First, choose the EC2 instance that will serve as the "heart" for running the LLM smoothly.

With Ollama, you can run LLMs on the CPU alone, but having a GPU with sufficient VRAM (video memory) offers speed-up benefits.

This time, since I plan to run gpt-oss, which OpenAI recently released and is now available via Ollama, I'll choose an EC2 instance with at least 14 GB of VRAM for this 20 B-parameter model.

The EC2 instance types list screen accessible from the AWS Management Console makes it easy to compare the performance and pricing of available instance types by region.

If you set the filter to GPU >= 1, it will list all GPU-equipped instance types.

Sample display

This time, I’ll use the g4dn.xlarge, which is the cheapest NVIDIA GPU-equipped Windows-compatible instance with sufficient VRAM for testing.

✔️ STEP 2: Setting Up the EC2 Instance

Once you've chosen the instance type, you're ready to launch the EC2 instance.

⚠️ Preliminary Preparation: Increasing Service Quotas

If this is your first time using a GPU instance, the vCPU quota for your AWS account might be set to 0. With the quota at 0, you won't be able to launch any instances, so go to the Service Quotas page and request an increase for Running On-Demand G and VT instances. In my case, the request was approved the next day.

Caution

If you have reached your quota, you'll see an error message like the following when trying to launch an EC2 instance, and the launch will fail.
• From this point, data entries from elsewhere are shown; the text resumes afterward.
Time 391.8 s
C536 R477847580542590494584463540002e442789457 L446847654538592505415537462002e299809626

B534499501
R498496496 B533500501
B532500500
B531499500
You have requested more vCPU capacity than your current vCPU limit of 0 allows for the instance bucket that the specified instance type belongs to. Please visit http://aws.amazon.com/contact-us/ec2-request to request an adjustment to this limit.

Creating the Instance

Launch the EC2 instance with the following settings:

Name: Give it an easy-to-understand name like gpu-demo.
AMI: Select Microsoft Windows Server 2025 Base.
I chose Windows for ease of testing this time, but you can of course use Linux.
Instance Type: Select g4dn.xlarge.
Key Pair: Specify the key pair you will use to log in.
Security Group:
- Add an inbound rule that allows RDP (port 3389) connections from an appropriate source.
Storage: Set it to 60 GB, considering that you'll need space to download models.

Once the configuration is complete, launch the instance. After it starts, use the EC2 console to decrypt the Windows administrator password with your key pair, and connect via Remote Desktop. Since the OS language is set to English by default, install the Japanese language pack if you prefer Japanese.
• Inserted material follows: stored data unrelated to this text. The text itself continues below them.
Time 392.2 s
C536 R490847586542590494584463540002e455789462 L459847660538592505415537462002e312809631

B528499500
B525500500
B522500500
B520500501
✔️ STEP 3: Installing and Optimizing the GPU Driver

Right after connecting to the Windows Server, the GPU isn't yet recognized by the OS. Install the official NVIDIA driver to configure the GPU so it can operate at peak performance.

Installing the Driver

Follow the steps in the AWS documentation. There are several types of drivers, but this time we'll install the Tesla driver, which is optimized for numerical computing tasks.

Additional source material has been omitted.